Je crois que les autorités éducatives de la Fédération Wallonie-Bruxelles devraient réagir à ces faits qu’elles ne peuvent ignorer que volontairement. Je crois que les syndicats de l’éducation, les gens sur le terrain qui ne peuvent que constater ces faits devraient faire appel aux autorités. Je pense que les journalistes devraient s’intéresser à ces phénomènes. Et pourtant, presque personne ne parle de ces faits, presque personne ne veut en parler il me semble. Est-ce par peur ? Est-ce par une fausse empathie compatissante ? Je ne sais pas si ces faits sont purement anecdotiques et isolés ou s’ils sont fréquents, et donc d’autant plus inquiétants. Mais tant que ces faits ne nous intéresseront pas, tant que nous les exclurons de l’analyse pédagogique et politique, nous resterons ignorants de leur ampleur.

Tout cela me paraît grave dans une ville où Jules Bordet, Albert Claude, Christian De Duve, Ilya Prigogine et François Englert, tous honorés du prix Nobel, ont mené leurs travaux de recherche scientifique. Car si le port du voile et la prière à heure fixe sont des faits issus d’opinions ou de croyances, et comme tels peuvent être discutés, contestés ou défendus précisément sur la base de croyances ou d’opinions, le fait que les espèces vivantes évoluent par adaptation au milieu en l’ajout progressif de mutations au fil du temps ne peut être discuté que par des arguments objectifs et non par des opinions ou des croyances. C’est la base même de la science.

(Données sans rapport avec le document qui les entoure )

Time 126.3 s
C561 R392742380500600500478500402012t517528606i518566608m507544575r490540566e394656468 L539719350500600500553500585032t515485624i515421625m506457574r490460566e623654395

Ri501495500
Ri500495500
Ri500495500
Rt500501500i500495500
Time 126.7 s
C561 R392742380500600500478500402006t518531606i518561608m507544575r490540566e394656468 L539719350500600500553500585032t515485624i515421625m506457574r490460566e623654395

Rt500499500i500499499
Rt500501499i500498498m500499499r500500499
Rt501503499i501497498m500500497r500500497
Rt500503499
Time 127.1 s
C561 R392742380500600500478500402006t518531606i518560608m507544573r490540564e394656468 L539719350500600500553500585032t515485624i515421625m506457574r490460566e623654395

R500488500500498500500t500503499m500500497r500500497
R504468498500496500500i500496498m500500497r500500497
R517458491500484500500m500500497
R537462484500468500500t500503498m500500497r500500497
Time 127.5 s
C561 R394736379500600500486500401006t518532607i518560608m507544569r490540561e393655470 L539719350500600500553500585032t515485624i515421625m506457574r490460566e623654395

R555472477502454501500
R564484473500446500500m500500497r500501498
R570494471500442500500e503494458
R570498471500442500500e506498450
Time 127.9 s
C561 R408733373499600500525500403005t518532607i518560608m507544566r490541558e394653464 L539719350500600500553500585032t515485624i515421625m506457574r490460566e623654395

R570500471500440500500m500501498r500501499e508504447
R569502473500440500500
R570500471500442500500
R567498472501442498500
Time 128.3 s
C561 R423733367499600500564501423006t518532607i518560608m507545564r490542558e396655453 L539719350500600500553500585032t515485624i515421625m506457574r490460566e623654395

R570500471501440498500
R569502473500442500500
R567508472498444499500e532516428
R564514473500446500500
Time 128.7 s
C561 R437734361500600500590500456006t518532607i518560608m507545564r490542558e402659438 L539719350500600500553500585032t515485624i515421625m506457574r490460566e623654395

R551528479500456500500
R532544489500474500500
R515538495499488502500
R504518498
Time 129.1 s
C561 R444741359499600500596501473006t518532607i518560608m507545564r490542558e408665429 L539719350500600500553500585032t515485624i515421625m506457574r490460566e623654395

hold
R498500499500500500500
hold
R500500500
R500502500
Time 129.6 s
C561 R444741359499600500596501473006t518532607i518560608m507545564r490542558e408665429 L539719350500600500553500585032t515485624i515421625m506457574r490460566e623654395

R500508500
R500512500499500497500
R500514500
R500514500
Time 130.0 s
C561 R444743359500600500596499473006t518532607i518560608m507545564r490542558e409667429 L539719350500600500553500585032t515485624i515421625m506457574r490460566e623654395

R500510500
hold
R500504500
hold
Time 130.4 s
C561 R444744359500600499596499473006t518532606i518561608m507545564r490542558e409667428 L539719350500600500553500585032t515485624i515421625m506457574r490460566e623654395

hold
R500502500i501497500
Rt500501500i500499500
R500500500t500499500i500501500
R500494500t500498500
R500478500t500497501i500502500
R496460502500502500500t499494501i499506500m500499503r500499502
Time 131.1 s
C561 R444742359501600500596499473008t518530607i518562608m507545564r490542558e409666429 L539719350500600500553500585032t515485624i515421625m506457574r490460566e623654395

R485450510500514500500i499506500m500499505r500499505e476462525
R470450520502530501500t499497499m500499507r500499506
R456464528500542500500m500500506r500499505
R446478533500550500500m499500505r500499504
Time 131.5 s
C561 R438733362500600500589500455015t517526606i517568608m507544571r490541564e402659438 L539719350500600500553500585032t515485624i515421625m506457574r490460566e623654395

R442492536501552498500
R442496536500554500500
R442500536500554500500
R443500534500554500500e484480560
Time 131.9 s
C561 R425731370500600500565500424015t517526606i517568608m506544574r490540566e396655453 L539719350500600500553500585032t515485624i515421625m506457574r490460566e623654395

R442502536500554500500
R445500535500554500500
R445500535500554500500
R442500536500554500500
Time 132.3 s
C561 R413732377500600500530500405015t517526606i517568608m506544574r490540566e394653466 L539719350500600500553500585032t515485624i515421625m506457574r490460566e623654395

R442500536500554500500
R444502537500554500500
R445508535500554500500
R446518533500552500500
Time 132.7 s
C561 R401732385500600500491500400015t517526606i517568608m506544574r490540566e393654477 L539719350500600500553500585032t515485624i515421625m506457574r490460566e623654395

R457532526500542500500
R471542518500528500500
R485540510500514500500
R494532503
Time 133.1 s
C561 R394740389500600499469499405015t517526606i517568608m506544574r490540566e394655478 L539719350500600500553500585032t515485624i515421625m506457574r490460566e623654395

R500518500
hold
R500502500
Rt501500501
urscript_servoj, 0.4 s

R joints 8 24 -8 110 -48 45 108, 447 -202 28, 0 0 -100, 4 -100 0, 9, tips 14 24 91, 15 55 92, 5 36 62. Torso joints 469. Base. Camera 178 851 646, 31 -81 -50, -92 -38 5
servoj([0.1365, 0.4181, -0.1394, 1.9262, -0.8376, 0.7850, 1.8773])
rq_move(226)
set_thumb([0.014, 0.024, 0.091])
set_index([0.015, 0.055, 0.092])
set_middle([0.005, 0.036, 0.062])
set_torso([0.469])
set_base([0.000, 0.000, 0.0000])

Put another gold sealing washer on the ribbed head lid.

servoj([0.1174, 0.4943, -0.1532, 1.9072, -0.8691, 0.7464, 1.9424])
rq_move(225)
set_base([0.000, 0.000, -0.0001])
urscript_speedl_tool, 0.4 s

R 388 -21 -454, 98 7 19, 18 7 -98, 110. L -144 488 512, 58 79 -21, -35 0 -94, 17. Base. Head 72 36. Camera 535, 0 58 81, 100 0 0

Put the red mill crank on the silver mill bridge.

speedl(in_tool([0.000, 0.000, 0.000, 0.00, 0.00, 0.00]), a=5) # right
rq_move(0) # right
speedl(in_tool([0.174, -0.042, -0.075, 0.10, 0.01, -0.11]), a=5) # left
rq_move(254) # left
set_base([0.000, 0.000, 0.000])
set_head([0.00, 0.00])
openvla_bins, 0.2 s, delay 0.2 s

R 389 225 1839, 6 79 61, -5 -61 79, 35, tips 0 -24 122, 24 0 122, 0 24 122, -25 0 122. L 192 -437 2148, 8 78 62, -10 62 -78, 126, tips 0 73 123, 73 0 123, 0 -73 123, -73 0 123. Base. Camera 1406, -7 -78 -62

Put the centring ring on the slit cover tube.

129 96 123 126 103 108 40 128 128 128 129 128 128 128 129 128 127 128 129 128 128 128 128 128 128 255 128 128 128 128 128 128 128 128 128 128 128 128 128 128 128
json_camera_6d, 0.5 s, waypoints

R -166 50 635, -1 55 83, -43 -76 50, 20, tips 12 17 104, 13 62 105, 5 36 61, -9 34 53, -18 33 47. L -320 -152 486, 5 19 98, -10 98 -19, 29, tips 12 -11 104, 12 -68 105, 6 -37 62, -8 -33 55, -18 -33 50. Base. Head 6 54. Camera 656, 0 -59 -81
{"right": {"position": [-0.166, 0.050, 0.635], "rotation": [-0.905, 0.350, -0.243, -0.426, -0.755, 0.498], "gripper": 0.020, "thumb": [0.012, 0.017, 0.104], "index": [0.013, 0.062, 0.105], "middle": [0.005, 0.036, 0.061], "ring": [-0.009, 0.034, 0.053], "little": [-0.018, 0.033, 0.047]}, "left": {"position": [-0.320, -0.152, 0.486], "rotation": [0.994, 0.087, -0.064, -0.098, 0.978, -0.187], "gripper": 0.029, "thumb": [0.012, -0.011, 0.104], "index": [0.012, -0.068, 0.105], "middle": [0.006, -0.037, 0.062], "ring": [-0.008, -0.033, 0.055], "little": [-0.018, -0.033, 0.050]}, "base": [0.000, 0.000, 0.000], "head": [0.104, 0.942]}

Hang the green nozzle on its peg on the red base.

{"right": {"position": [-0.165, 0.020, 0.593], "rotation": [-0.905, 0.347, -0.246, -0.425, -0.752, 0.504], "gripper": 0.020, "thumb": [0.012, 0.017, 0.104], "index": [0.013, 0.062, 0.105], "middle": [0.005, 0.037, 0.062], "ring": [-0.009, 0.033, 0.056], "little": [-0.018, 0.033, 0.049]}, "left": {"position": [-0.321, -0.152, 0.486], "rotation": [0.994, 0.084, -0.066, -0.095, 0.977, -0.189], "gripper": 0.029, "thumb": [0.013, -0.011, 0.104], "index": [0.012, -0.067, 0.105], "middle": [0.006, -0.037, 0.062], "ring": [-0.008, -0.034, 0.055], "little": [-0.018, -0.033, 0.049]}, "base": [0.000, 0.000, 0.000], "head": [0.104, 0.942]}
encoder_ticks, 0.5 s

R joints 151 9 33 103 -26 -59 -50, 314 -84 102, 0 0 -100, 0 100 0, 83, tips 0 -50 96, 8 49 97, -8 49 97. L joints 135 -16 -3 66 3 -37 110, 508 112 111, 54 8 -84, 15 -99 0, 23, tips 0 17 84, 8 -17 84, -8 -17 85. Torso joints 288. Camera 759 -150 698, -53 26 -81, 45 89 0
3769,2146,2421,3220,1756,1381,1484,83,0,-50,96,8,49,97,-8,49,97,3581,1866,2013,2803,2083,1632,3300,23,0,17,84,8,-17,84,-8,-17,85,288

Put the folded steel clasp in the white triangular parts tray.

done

Christian de Duve raconte sa vie de chercheur

Ignorer ou refuser de voir ce qui se passe dans certaines écoles bruxelloises en 2024 pourrait nous conduire vers un avenir proche où la science ne sera plus la meilleure méthode pour décrire et comprendre le monde qu’elle a été depuis Copernic et Galilée. En gardant le silence, je ne voudrais porter aucune responsabilité dans ce revers de quelques siècles. Au risque de me tromper, puis de l’admettre, je préfère demander à ceux qui le peuvent d’envisager ce défi.

⇒ (1) « La Libre Belgique » du 10 novembre 2023, « Nous avons trois ou quatre reportages par jour ».